Although rule counts are an important gauge of regulation, and surely superior to page counts, even they are becoming less definitive as guidance documents, and subregulatory pen-and-phone decrees substitute for formal rulemaking. The 80,756 pages in the Federal Register in 2022 yielded 3,168 final rules, of which 265 were deemed significant. One of the lowest levels ever, even with Biden at the helm (see Figure 12), it marks a 13 percent decline from the 4,429 rules Biden apparently produced in 2021. That tally, if it holds, was the highest since 1999 (compilations at the National Archives sometimes fluctuate, and it would not be a surprise to see this figure change after additional reconciliations).
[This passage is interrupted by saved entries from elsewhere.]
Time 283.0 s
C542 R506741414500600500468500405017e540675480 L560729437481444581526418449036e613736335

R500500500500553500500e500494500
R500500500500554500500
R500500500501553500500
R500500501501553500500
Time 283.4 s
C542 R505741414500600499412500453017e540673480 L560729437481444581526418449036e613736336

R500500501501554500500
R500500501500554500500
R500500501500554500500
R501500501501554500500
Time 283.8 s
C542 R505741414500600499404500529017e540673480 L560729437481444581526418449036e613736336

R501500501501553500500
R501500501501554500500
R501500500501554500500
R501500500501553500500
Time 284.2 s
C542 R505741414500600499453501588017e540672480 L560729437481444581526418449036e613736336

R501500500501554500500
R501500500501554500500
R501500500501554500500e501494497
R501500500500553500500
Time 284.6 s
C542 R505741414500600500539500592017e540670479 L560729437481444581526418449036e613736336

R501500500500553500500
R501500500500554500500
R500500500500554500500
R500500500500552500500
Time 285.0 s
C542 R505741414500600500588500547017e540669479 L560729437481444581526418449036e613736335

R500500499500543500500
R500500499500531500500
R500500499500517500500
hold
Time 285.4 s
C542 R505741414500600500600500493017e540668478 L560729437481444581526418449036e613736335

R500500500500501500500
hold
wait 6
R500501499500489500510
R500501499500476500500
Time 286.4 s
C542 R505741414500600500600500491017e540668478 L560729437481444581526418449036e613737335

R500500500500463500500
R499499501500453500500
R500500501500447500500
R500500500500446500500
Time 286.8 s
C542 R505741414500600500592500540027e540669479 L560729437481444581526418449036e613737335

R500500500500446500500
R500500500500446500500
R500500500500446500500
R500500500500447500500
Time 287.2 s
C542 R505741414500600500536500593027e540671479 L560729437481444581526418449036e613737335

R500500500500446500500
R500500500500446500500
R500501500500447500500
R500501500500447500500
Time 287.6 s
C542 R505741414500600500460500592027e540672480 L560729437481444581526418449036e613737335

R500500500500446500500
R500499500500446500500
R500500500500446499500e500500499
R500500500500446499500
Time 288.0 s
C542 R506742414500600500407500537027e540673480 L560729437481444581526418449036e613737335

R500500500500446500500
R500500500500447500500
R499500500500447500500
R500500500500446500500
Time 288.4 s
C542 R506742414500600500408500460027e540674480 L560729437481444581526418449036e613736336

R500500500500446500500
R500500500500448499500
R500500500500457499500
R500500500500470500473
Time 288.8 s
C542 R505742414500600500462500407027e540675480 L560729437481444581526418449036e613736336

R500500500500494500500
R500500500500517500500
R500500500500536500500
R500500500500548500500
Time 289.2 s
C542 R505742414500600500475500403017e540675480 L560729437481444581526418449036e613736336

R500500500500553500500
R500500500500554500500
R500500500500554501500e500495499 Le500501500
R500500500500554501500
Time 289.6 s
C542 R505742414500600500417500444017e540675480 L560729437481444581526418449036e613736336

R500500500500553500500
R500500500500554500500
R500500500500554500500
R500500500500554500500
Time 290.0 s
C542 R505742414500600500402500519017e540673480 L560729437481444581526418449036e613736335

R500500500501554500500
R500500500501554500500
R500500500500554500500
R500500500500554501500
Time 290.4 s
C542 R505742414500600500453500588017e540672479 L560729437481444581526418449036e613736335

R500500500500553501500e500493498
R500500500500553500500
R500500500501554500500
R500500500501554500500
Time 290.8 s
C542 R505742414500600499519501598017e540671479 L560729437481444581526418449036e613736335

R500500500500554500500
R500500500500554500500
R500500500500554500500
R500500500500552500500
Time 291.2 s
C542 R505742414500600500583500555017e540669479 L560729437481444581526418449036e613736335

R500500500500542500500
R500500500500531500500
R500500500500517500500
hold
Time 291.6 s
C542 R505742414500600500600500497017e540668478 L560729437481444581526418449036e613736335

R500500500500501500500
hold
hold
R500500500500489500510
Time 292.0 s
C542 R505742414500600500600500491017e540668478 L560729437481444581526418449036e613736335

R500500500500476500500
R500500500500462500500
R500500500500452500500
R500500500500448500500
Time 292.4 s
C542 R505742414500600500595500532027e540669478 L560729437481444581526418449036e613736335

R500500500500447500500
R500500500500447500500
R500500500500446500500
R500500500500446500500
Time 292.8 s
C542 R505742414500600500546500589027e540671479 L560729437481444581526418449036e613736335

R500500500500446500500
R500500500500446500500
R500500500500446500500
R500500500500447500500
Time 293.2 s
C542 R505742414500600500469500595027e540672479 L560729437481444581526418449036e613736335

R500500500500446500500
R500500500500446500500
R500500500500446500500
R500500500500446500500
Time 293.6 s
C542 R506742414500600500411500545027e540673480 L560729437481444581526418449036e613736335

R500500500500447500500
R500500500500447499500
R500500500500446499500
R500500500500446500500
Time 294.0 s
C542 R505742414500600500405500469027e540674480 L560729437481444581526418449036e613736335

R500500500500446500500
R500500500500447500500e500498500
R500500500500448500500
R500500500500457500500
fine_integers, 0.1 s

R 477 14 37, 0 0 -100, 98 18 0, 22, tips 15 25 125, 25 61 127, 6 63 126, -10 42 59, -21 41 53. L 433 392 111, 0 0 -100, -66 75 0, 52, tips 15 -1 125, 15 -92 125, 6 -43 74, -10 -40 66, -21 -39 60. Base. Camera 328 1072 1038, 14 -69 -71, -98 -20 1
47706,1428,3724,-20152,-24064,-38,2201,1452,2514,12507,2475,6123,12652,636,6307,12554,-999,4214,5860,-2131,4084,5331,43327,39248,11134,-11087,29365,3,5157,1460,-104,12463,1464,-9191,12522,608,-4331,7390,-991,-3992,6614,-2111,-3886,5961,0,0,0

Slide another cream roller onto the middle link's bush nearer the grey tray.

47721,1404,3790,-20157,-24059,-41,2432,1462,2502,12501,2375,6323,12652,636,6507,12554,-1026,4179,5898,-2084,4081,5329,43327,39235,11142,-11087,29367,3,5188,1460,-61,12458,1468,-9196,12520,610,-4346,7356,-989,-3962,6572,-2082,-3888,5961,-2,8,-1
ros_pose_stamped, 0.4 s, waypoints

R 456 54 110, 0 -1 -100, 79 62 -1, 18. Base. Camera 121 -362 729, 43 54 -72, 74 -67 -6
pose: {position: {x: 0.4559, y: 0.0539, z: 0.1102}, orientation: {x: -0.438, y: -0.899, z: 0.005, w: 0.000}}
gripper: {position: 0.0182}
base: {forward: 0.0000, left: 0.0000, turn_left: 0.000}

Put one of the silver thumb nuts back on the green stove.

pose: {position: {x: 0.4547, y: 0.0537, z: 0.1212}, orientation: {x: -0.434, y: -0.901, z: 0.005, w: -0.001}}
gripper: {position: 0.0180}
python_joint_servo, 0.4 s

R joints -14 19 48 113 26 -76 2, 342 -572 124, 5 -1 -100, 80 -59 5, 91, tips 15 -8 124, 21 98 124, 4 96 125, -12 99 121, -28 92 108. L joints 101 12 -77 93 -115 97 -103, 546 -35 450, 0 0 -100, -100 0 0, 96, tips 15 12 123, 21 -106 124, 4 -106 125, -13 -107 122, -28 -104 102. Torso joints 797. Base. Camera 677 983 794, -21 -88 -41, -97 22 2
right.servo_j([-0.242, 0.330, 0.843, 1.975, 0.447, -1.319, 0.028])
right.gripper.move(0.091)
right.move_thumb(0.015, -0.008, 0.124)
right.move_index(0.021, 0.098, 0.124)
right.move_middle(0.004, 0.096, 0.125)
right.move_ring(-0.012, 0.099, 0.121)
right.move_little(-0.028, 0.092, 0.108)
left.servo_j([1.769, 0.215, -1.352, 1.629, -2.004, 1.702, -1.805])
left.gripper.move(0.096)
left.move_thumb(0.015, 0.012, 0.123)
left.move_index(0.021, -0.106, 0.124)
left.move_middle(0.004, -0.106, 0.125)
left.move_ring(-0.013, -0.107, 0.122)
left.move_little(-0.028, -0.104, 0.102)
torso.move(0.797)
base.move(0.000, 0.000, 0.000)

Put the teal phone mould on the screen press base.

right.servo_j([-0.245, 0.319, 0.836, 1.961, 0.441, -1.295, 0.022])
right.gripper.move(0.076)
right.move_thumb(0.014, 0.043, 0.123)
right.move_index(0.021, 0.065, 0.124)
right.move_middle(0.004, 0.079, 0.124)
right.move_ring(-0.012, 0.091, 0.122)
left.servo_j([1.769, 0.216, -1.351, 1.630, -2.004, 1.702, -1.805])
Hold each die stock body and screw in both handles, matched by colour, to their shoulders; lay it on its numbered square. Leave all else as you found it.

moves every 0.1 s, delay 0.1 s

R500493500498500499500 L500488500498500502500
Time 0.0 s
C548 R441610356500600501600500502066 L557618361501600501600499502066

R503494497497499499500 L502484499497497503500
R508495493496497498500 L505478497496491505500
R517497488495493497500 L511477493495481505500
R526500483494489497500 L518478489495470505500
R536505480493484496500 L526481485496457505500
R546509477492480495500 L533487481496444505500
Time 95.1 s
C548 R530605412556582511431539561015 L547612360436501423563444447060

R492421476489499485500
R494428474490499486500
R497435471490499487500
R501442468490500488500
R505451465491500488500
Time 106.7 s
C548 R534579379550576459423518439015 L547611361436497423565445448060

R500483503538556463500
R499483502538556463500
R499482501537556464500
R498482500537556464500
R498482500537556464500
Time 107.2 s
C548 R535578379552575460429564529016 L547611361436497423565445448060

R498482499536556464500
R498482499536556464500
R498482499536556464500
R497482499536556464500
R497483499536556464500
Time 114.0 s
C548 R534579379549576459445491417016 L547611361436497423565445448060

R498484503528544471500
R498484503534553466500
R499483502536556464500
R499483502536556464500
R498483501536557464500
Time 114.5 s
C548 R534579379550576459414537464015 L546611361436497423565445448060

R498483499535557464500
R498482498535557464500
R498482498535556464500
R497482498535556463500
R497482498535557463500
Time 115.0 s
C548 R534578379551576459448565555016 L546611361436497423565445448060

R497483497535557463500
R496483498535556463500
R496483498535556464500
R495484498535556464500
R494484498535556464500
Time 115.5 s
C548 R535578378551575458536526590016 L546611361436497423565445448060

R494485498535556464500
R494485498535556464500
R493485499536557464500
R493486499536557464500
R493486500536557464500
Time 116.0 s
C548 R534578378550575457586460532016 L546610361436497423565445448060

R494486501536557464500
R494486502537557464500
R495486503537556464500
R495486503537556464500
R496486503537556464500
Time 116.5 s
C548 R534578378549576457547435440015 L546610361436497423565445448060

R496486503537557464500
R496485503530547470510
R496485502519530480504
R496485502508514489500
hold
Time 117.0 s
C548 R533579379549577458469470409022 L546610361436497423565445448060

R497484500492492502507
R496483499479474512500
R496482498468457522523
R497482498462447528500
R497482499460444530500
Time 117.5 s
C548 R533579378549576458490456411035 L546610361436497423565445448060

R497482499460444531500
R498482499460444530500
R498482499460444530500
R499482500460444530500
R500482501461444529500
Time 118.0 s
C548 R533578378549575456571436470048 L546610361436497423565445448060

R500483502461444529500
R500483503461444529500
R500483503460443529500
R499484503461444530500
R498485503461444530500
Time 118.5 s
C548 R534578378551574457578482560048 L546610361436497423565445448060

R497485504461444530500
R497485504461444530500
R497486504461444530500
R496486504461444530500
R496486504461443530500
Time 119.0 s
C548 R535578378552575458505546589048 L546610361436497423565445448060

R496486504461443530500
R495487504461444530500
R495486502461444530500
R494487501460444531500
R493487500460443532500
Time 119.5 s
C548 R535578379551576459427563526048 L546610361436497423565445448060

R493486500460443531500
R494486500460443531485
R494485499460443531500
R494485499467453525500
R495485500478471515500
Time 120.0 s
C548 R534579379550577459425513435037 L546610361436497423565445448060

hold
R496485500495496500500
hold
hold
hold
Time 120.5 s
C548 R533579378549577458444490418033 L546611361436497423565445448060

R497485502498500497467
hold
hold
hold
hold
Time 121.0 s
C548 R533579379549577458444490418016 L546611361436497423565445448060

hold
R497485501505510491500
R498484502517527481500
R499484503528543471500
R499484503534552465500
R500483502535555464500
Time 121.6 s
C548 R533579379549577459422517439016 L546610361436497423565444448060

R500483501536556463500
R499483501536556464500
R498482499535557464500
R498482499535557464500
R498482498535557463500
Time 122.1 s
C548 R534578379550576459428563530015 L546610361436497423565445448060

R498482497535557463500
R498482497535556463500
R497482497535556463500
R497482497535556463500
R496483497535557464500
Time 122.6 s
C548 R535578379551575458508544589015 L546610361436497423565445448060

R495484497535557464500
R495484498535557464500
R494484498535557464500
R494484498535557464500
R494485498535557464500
For some context, despite Trump’s near-record 2020 Federal Register, his administration managed to reduce the annual number of rulemakings in each of its four years to the lowest levels recorded since modern record­keeping began in the 1970s, even with deregulatory regulations in the gross totals. Even with Trump’s record 86,207 Federal Register page count upon exit, his 3,038-rule tally was lower than every other president since the 1970s. Biden’s newest count is also among the record low, but it is seemingly offset by his 2021 high, which is itself offset by a couple hundred final rules (some deregulatory) from Trump between New Year’s Day and Biden’s 2021 inauguration.

Trump’s deregulatory intent was a defining element of his administration’s first year or so, and the lower counts stand out in Figure 12. Under Trump, final rules dipped to 3,281 in 2017, the then lowest-ever total. Obama had issued 207 rules in January 2017 before Trump’s inauguration, leaving Trump with 3,074 net rules in his first year. In 2016, the final full year of the Obama administration, the number of final rules published in the Federal Register reached 3,853. That was the Obama administration’s highest total and the highest level since 2005. Both of those totals were exceeded by the Biden 2021 total, but outstrip his apparent 2022 low tide. Trump’s 2,964 rules in 2019 made for the lowest rule count ever seen, and the only count below 3,000 since recordkeeping began in the 1970s. Midnight rule flurry and fat Federal Register notwithstanding, even Trump’s final tally was exceeded by all other presidents as well as successor Biden.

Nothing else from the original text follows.